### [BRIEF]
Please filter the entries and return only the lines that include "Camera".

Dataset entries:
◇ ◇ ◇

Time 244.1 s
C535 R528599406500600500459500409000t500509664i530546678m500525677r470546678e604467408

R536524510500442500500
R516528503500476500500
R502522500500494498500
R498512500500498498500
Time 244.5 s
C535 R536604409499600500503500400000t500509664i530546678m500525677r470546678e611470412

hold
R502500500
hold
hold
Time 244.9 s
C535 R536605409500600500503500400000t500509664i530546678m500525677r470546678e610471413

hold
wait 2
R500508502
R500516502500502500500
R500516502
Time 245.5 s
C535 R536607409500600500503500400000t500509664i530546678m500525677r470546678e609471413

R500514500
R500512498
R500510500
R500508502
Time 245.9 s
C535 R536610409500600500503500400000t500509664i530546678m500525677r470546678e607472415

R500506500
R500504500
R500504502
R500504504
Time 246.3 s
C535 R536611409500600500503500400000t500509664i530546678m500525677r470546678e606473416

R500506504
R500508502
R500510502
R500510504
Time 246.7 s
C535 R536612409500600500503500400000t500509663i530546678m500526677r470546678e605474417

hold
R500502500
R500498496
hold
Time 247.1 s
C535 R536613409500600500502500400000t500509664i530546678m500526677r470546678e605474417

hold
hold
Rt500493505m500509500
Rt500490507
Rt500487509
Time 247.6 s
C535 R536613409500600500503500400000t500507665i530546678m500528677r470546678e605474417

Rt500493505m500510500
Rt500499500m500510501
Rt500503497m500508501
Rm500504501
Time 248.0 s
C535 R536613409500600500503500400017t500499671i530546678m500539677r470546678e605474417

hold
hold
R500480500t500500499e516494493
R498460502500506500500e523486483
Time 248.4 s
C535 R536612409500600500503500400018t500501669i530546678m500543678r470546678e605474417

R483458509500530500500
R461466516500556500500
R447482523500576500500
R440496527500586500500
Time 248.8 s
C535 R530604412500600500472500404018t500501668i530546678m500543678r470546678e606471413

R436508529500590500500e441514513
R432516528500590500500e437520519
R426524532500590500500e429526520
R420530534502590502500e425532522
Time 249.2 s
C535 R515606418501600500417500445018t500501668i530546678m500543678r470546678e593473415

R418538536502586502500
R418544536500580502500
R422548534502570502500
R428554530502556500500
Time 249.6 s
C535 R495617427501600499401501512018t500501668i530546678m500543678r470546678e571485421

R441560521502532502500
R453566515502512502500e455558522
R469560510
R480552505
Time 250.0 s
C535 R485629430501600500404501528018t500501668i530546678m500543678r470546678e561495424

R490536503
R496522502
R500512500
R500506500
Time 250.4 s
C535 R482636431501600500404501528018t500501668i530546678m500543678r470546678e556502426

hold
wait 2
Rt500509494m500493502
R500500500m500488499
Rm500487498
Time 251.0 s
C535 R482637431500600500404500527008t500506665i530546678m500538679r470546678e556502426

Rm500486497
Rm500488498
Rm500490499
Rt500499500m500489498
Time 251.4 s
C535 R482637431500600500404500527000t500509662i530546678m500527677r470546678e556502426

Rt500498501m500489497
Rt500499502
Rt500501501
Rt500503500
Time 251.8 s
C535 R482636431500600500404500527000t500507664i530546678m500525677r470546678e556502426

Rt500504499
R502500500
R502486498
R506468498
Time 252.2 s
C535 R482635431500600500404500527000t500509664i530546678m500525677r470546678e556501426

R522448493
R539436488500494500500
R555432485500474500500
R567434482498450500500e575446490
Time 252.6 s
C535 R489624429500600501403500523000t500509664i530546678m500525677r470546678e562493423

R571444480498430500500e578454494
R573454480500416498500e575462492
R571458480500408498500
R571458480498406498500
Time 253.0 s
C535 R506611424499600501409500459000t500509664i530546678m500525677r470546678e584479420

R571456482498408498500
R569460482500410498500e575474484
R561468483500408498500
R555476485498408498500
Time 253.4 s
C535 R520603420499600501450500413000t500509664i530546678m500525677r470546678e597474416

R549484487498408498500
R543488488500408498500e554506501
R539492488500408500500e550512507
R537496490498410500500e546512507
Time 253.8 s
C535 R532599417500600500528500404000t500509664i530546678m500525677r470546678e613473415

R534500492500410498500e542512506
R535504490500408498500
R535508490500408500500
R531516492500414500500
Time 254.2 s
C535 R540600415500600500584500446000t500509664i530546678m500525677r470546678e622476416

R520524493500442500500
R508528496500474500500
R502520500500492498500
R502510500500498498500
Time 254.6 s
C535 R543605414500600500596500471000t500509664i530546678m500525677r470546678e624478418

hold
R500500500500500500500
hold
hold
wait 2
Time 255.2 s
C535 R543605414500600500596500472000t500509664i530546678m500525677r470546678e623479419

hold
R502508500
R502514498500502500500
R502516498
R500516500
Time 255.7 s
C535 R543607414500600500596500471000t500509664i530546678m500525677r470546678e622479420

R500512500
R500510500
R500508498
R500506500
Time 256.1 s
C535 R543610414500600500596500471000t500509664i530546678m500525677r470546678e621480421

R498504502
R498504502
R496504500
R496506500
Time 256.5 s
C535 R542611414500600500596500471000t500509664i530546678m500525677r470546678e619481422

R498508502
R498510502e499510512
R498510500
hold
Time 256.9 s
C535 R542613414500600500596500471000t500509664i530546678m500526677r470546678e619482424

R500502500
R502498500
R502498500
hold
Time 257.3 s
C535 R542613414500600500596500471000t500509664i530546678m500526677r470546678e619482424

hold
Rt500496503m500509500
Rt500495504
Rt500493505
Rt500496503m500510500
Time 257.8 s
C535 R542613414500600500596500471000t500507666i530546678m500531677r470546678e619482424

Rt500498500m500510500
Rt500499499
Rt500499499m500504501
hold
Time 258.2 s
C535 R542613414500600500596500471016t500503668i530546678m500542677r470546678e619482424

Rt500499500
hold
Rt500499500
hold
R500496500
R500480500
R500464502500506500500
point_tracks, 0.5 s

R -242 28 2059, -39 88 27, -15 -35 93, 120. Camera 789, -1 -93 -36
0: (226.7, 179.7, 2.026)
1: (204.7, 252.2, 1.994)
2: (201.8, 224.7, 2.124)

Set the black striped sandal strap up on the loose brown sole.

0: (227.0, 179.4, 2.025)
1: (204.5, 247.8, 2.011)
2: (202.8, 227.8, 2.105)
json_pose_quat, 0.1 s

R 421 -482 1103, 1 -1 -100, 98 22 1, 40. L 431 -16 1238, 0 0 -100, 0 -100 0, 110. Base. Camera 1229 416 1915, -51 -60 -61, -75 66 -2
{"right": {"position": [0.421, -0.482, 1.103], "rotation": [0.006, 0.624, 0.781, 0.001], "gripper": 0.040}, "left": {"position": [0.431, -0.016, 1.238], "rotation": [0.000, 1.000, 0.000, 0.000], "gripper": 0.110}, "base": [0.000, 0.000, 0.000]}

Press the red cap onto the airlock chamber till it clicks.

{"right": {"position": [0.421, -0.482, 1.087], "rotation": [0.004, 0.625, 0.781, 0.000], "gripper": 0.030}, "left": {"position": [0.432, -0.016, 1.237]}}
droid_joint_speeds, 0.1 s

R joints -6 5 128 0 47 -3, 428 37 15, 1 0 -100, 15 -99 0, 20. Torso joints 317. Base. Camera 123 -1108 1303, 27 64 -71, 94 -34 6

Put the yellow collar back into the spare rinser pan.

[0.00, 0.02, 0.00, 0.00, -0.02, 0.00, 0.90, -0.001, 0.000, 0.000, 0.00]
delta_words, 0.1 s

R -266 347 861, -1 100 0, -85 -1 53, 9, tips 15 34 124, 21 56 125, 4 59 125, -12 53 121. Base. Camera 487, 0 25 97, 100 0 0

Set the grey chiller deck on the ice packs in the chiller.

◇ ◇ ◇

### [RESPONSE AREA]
R -242 28 2059, -39 88 27, -15 -35 93, 120. Camera 789, -1 -93 -36
R 421 -482 1103, 1 -1 -100, 98 22 1, 40. L 431 -16 1238, 0 0 -100, 0 -100 0, 110. Base. Camera 1229 416 1915, -51 -60 -61, -75 66 -2
R joints -6 5 128 0 47 -3, 428 37 15, 1 0 -100, 15 -99 0, 20. Torso joints 317. Base. Camera 123 -1108 1303, 27 64 -71, 94 -34 6
R -266 347 861, -1 100 0, -85 -1 53, 9, tips 15 34 124, 21 56 125, 4 59 125, -12 53 121. Base. Camera 487, 0 25 97, 100 0 0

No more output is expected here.